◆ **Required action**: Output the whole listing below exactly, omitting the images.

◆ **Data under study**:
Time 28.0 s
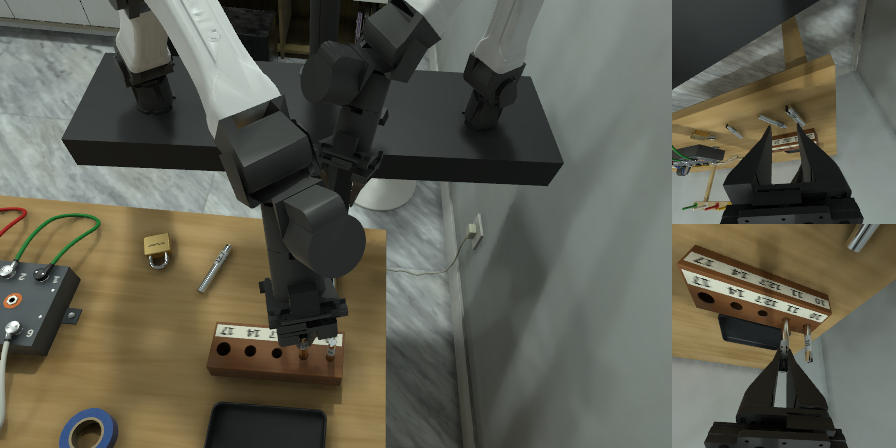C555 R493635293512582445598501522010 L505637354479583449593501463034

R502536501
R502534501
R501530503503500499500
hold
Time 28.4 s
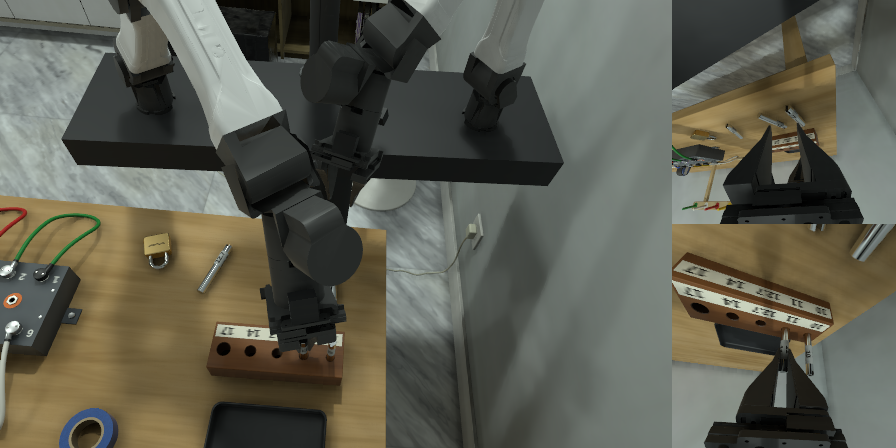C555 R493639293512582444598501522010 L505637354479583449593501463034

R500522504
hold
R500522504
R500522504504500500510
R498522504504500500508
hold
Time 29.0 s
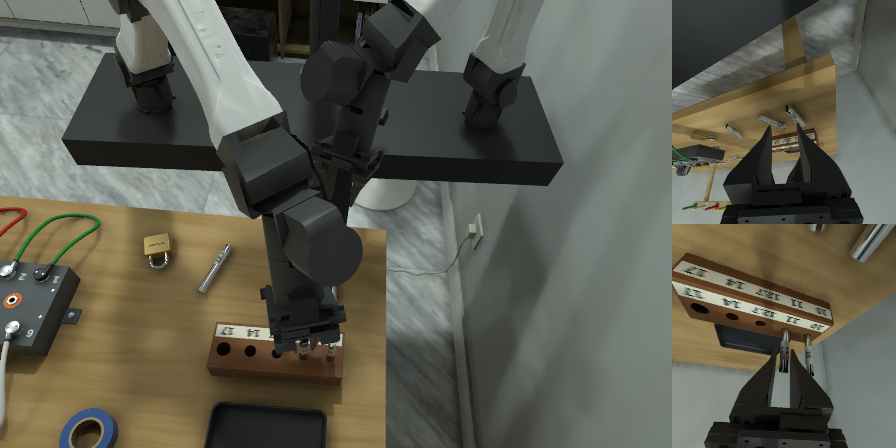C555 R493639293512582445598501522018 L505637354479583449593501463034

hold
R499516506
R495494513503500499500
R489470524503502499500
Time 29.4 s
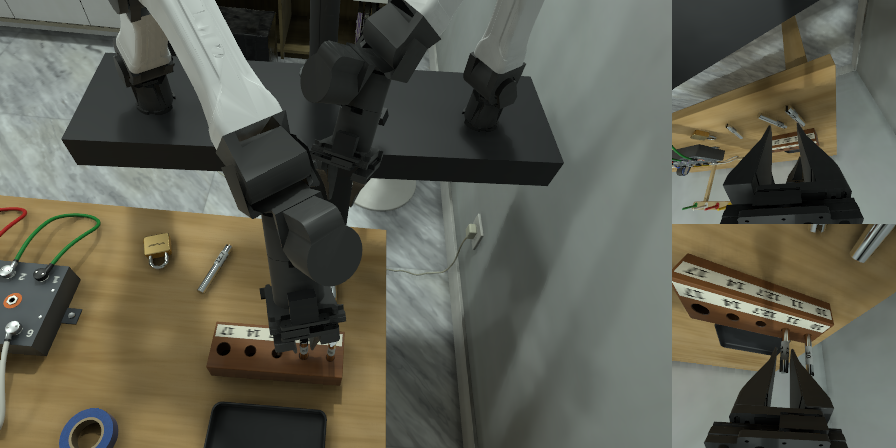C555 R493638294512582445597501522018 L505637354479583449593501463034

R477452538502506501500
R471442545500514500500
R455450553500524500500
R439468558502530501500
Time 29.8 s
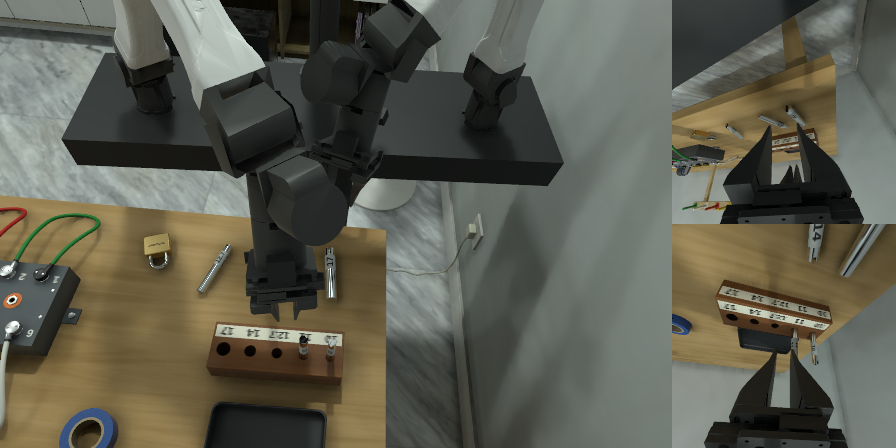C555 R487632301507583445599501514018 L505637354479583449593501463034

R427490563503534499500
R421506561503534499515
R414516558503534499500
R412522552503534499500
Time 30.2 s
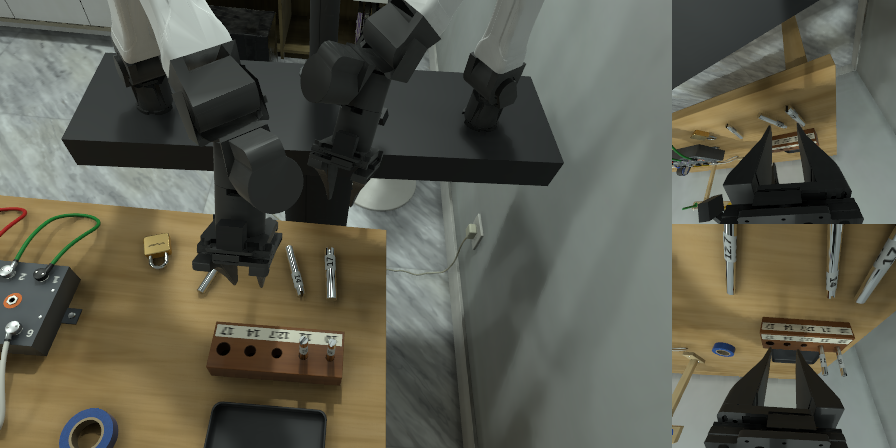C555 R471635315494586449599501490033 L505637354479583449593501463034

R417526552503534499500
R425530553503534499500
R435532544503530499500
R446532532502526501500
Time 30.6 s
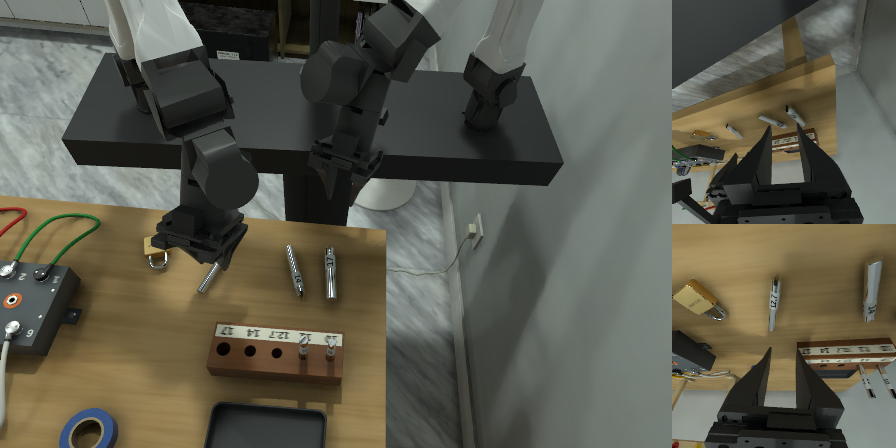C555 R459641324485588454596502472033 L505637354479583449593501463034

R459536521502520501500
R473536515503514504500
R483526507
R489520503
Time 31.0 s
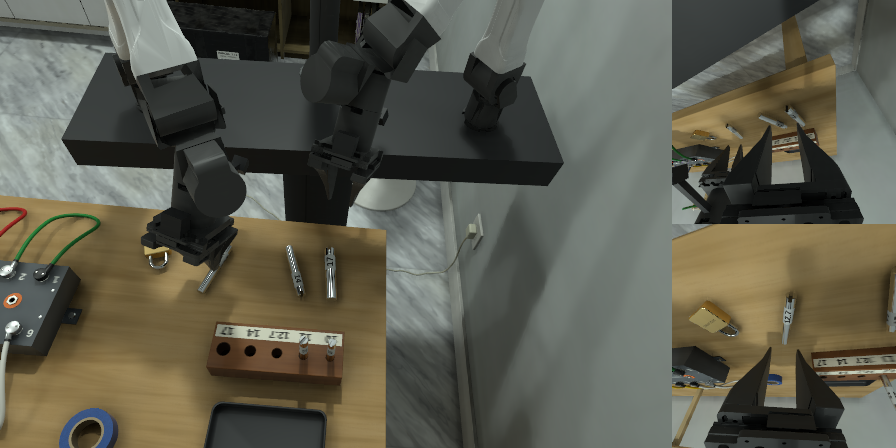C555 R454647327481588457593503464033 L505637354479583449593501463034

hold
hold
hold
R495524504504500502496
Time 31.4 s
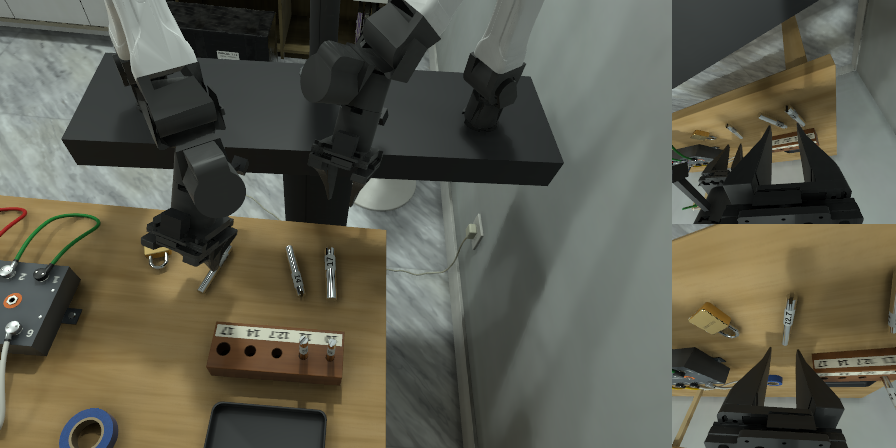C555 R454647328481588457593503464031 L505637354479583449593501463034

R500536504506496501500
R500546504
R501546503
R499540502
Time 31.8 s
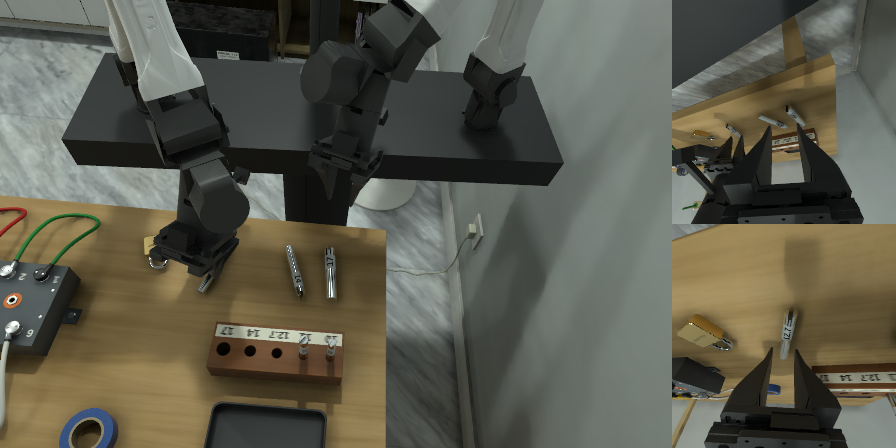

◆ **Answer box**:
Time 28.0 s
C555 R493635293512582445598501522010 L505637354479583449593501463034

R502536501
R502534501
R501530503503500499500
hold
Time 28.4 s
C555 R493639293512582444598501522010 L505637354479583449593501463034

R500522504
hold
R500522504
R500522504504500500510
R498522504504500500508
hold
Time 29.0 s
C555 R493639293512582445598501522018 L505637354479583449593501463034

hold
R499516506
R495494513503500499500
R489470524503502499500
Time 29.4 s
C555 R493638294512582445597501522018 L505637354479583449593501463034

R477452538502506501500
R471442545500514500500
R455450553500524500500
R439468558502530501500
Time 29.8 s
C555 R487632301507583445599501514018 L505637354479583449593501463034

R427490563503534499500
R421506561503534499515
R414516558503534499500
R412522552503534499500
Time 30.2 s
C555 R471635315494586449599501490033 L505637354479583449593501463034

R417526552503534499500
R425530553503534499500
R435532544503530499500
R446532532502526501500
Time 30.6 s
C555 R459641324485588454596502472033 L505637354479583449593501463034

R459536521502520501500
R473536515503514504500
R483526507
R489520503
Time 31.0 s
C555 R454647327481588457593503464033 L505637354479583449593501463034

hold
hold
hold
R495524504504500502496
Time 31.4 s
C555 R454647328481588457593503464031 L505637354479583449593501463034

R500536504506496501500
R500546504
R501546503
R499540502
Time 31.8 s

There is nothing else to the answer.